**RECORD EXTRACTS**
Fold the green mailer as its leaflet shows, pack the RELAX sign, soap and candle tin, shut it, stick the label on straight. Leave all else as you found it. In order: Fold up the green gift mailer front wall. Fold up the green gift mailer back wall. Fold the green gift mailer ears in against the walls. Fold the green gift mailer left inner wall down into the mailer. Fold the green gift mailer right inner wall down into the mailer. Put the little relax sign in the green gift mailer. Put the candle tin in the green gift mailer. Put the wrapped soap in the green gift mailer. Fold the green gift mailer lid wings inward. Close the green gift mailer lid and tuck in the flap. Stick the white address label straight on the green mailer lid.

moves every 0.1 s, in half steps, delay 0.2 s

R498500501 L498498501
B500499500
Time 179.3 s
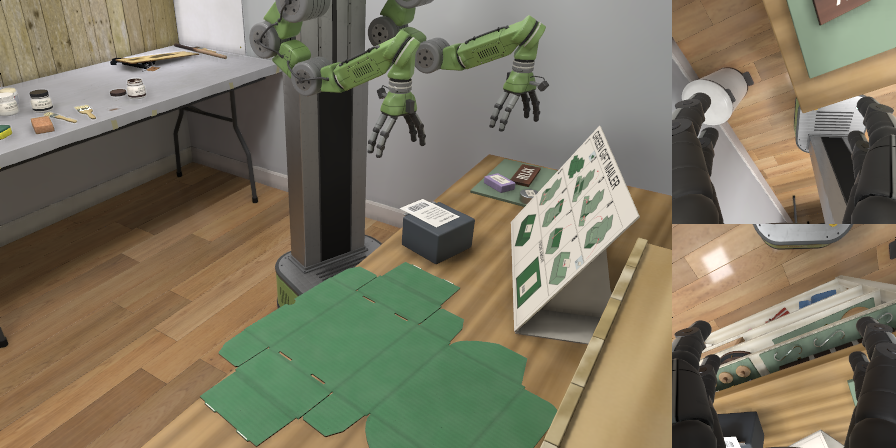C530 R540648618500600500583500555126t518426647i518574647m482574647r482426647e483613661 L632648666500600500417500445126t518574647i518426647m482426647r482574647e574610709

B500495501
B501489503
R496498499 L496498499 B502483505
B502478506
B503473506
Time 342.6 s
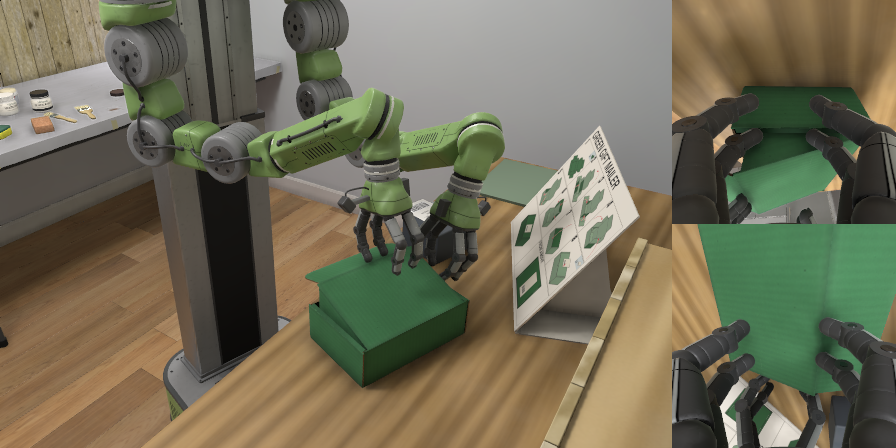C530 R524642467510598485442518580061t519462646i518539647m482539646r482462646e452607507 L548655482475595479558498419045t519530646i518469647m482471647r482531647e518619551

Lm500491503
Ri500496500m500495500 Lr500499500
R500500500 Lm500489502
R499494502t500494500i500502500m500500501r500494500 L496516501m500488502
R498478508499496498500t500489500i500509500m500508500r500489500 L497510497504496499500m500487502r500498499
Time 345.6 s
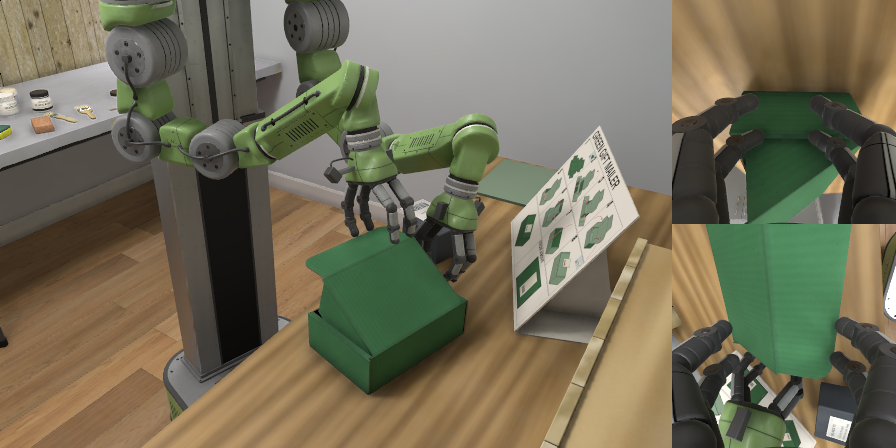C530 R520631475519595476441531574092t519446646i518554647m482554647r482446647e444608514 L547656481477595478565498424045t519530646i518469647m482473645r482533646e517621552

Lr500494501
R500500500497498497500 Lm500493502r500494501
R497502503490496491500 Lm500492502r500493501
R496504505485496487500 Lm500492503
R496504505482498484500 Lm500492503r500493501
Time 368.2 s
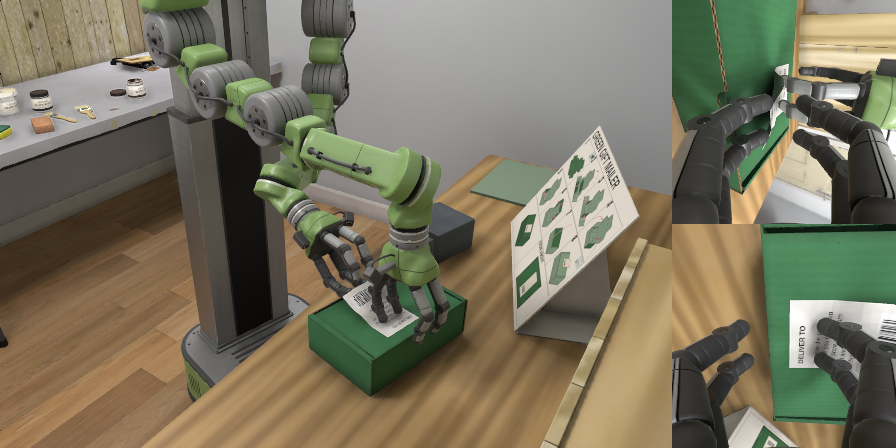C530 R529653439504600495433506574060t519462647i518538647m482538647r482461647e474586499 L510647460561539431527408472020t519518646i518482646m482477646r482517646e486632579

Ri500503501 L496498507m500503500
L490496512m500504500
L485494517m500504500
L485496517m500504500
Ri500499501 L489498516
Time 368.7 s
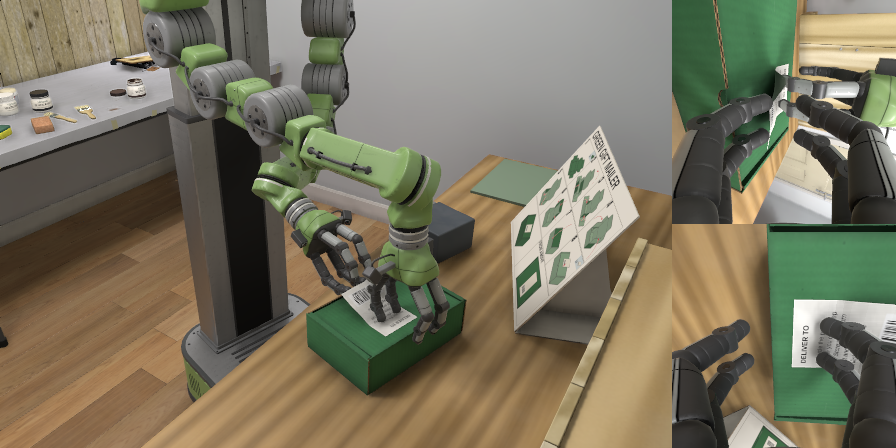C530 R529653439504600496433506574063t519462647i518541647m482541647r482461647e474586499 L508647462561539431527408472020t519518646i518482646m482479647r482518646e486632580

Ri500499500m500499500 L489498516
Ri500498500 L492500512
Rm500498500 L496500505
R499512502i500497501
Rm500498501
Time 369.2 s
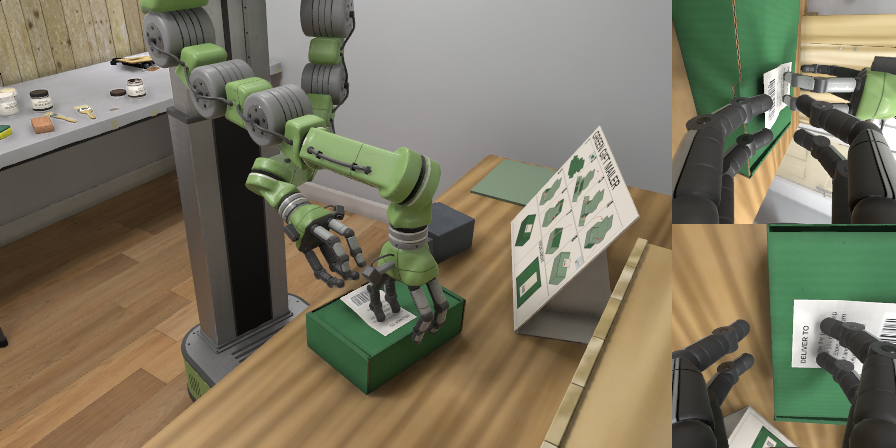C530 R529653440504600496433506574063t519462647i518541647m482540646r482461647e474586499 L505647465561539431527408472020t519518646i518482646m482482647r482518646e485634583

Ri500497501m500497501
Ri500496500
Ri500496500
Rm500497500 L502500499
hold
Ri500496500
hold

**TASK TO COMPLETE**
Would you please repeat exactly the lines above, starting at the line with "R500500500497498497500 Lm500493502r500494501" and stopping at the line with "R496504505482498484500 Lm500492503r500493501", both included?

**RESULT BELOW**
R500500500497498497500 Lm500493502r500494501
R497502503490496491500 Lm500492502r500493501
R496504505485496487500 Lm500492503
R496504505482498484500 Lm500492503r500493501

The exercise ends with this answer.